Adaptive planning for risk-aware predictive digital twins

TL;DR

The paper tackles robustness of predictive digital twins under rare events by embedding a probabilistic graphical model within a parametric Markov decision process and deploying risk measures such as CVaR. It employs a dynamic Bayesian network with Bayesian updates to transition probabilities $Q\sim\mathcal{B}e(\alpha,\beta)$, and uses model checking (e.g., Storm) to synthesize policies that satisfy safety constraints while minimizing expected costs. Through UAV-inspired case studies, it demonstrates online policy refinement using CVaR and MAP estimates, achieving substantial cost reductions (about $22\%$) and improved digital state predictions. The approach advances reliable predictive maintenance and adaptive replanning by coupling uncertainty quantification, risk-aware planning, and real-time data assimilation in digital twins.

Abstract

This work proposes a mathematical framework to increase the robustness to rare events of digital twins modelled with graphical models.

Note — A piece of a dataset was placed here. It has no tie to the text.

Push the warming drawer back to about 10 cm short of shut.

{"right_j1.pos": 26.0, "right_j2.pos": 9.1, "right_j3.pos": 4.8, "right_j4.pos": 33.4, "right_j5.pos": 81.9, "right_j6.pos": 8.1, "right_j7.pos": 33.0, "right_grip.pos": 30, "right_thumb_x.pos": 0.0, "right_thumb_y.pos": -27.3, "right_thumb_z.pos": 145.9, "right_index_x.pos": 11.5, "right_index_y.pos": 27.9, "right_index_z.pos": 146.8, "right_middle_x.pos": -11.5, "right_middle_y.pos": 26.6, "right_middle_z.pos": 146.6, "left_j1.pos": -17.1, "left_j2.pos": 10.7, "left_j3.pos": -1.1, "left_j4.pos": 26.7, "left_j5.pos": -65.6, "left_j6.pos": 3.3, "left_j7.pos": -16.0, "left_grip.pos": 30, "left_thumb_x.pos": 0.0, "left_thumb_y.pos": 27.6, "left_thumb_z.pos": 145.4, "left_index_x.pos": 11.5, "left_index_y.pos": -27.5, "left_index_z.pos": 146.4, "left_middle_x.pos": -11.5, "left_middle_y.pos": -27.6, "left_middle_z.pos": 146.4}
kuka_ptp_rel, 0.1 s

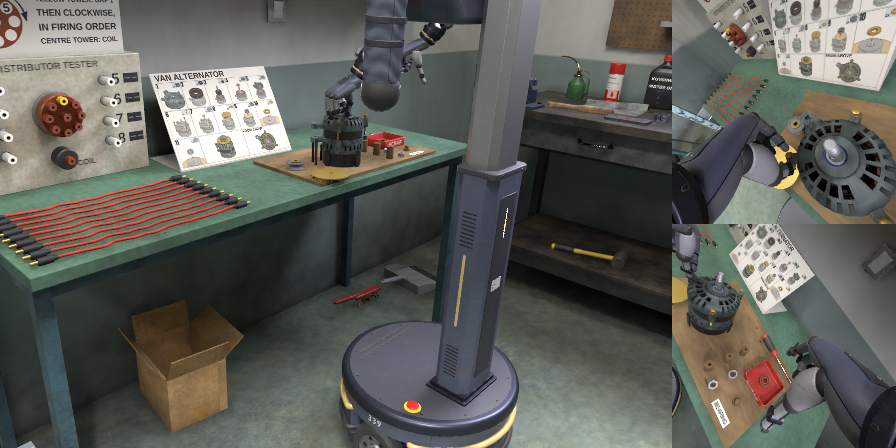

We incorporate probabilistic model-checking and linear programming into a dynamic Bayesian network to enable the construction of risk-averse digital twins. By modeling with a random variable the probability of the asset to transition from one state to another, we define a parametric Markov decision process. By solving this Markov decision process, we compute a policy that defines state-dependent optimal actions to take. To account for rare events connected to failures we leverage risk measures associated with the distribution of the random variables describing the transition probabilities. We refine the optimal policy at every time step resulting in a better trade off between operational costs and performances. We showcase the capabilities of the proposed framework with a structural digital twin of an unmanned aerial vehicle and its adaptive mission replanning.

Figures (12)

• Figure 1: Abstract representation of the information flow within the DT formulation, from sensor data acquisition to the MDP's optimal policy update. Starting from strain sensors placed on the wing, we estimate the digital state connected with the structural integrity of the UAV. We then unroll the graphical model with all the variables for a new time step and we update the posterior estimates of the transition probability. We recompute the new optimal policy and we issue a new action to perform. This policy is also used to compute future actions in the prediction phase happening in the digital space.
• Figure 2: Representation of the dynamic decision network used to encode the relationships between the physical and the digital spaces for the first 3 time steps. Square nodes denote actions, while diamond nodes denote the reward function. Bold outlines represent observed (deterministic) quantities, while thin outlines stand for estimated (random) variables.
• Figure 3: Dynamic Bayesian network used for the prediction of the digital state evolution with the associated uncertainty. We assume to have the estimation of $D_{t_c}$ given the observations from the physical asset $O_{t_c}$, the previous issued action $U_{t_c-1}$, and the previous digital state $D_{t_c-1}$. From the current time $t_c$ we show the graph used to predict the next 3 actions and digital states, using the policy $\pi_{t_c}$.
• Figure 4: Illustration of the types of transition matrices considered in this work. On the left panel the matrix for the actions in $\mathcal{A}^D$, where green stands for $1$ and white for $0$. In the central panel we have the upper bidiagonal with fixed transitions for actions in $\mathcal{A}^N$, where red stands for $1-q$ and blue for $q$. On the right panel the generic upper bidiagonal for transition probabilities varying between states.
• Figure 5: Maximum a posteriori (MAP) estimate, value at risk (VaR), and conditional value at risk (CVaR) for a generic probability distribution followed by the random variable $Q$.